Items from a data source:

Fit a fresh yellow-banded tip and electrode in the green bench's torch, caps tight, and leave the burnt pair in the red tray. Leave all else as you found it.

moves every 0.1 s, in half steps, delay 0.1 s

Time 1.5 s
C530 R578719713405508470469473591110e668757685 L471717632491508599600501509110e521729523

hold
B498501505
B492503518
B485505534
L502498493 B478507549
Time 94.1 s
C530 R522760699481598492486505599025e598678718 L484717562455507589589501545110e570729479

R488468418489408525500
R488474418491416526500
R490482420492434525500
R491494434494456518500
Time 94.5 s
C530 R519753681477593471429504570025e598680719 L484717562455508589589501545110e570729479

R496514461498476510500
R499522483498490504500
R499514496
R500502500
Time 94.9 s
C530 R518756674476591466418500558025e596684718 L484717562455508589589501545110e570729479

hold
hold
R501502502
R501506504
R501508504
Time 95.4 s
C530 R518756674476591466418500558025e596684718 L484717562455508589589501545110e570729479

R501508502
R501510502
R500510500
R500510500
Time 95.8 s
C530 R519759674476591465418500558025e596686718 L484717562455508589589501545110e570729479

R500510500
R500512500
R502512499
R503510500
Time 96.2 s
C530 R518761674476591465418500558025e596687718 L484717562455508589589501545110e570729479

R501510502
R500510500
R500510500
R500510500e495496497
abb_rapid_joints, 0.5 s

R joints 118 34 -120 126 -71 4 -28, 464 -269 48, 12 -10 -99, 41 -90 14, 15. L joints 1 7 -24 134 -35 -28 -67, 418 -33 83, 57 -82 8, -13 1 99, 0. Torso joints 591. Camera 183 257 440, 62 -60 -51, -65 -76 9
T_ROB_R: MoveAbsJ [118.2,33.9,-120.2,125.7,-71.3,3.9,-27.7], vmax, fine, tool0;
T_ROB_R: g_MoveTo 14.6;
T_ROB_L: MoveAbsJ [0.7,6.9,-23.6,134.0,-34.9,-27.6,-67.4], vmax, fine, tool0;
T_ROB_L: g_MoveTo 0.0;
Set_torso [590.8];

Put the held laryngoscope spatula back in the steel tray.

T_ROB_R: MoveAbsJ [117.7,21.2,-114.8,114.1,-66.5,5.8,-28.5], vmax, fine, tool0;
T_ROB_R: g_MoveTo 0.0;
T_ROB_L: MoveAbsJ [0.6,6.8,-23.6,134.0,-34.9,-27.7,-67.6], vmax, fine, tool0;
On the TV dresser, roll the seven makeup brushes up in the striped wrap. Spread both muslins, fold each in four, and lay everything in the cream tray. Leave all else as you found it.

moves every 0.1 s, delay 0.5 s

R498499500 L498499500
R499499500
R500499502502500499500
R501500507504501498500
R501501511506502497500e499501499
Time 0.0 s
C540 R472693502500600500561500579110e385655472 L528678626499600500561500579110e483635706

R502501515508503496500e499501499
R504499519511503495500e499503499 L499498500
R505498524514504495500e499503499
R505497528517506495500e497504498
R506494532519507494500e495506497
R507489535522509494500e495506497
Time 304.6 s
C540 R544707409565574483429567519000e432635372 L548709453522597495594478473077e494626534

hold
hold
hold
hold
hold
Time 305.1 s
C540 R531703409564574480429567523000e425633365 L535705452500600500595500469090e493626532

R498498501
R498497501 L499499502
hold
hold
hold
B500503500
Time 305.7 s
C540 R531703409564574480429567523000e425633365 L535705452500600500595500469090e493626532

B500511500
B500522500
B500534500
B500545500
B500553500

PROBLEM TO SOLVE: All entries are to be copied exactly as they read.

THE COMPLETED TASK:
Fit a fresh yellow-banded tip and electrode in the green bench's torch, caps tight, and leave the burnt pair in the red tray. Leave all else as you found it.

moves every 0.1 s, in half steps, delay 0.1 s

Time 1.5 s
C530 R578719713405508470469473591110e668757685 L471717632491508599600501509110e521729523

hold
B498501505
B492503518
B485505534
L502498493 B478507549
Time 94.1 s
C530 R522760699481598492486505599025e598678718 L484717562455507589589501545110e570729479

R488468418489408525500
R488474418491416526500
R490482420492434525500
R491494434494456518500
Time 94.5 s
C530 R519753681477593471429504570025e598680719 L484717562455508589589501545110e570729479

R496514461498476510500
R499522483498490504500
R499514496
R500502500
Time 94.9 s
C530 R518756674476591466418500558025e596684718 L484717562455508589589501545110e570729479

hold
hold
R501502502
R501506504
R501508504
Time 95.4 s
C530 R518756674476591466418500558025e596684718 L484717562455508589589501545110e570729479

R501508502
R501510502
R500510500
R500510500
Time 95.8 s
C530 R519759674476591465418500558025e596686718 L484717562455508589589501545110e570729479

R500510500
R500512500
R502512499
R503510500
Time 96.2 s
C530 R518761674476591465418500558025e596687718 L484717562455508589589501545110e570729479

R501510502
R500510500
R500510500
R500510500e495496497
abb_rapid_joints, 0.5 s

R joints 118 34 -120 126 -71 4 -28, 464 -269 48, 12 -10 -99, 41 -90 14, 15. L joints 1 7 -24 134 -35 -28 -67, 418 -33 83, 57 -82 8, -13 1 99, 0. Torso joints 591. Camera 183 257 440, 62 -60 -51, -65 -76 9
T_ROB_R: MoveAbsJ [118.2,33.9,-120.2,125.7,-71.3,3.9,-27.7], vmax, fine, tool0;
T_ROB_R: g_MoveTo 14.6;
T_ROB_L: MoveAbsJ [0.7,6.9,-23.6,134.0,-34.9,-27.6,-67.4], vmax, fine, tool0;
T_ROB_L: g_MoveTo 0.0;
Set_torso [590.8];

Put the held laryngoscope spatula back in the steel tray.

T_ROB_R: MoveAbsJ [117.7,21.2,-114.8,114.1,-66.5,5.8,-28.5], vmax, fine, tool0;
T_ROB_R: g_MoveTo 0.0;
T_ROB_L: MoveAbsJ [0.6,6.8,-23.6,134.0,-34.9,-27.7,-67.6], vmax, fine, tool0;
On the TV dresser, roll the seven makeup brushes up in the striped wrap. Spread both muslins, fold each in four, and lay everything in the cream tray. Leave all else as you found it.

moves every 0.1 s, delay 0.5 s

R498499500 L498499500
R499499500
R500499502502500499500
R501500507504501498500
R501501511506502497500e499501499
Time 0.0 s
C540 R472693502500600500561500579110e385655472 L528678626499600500561500579110e483635706

R502501515508503496500e499501499
R504499519511503495500e499503499 L499498500
R505498524514504495500e499503499
R505497528517506495500e497504498
R506494532519507494500e495506497
R507489535522509494500e495506497
Time 304.6 s
C540 R544707409565574483429567519000e432635372 L548709453522597495594478473077e494626534

hold
hold
hold
hold
hold
Time 305.1 s
C540 R531703409564574480429567523000e425633365 L535705452500600500595500469090e493626532

R498498501
R498497501 L499499502
hold
hold
hold
B500503500
Time 305.7 s
C540 R531703409564574480429567523000e425633365 L535705452500600500595500469090e493626532

B500511500
B500522500
B500534500
B500545500
B500553500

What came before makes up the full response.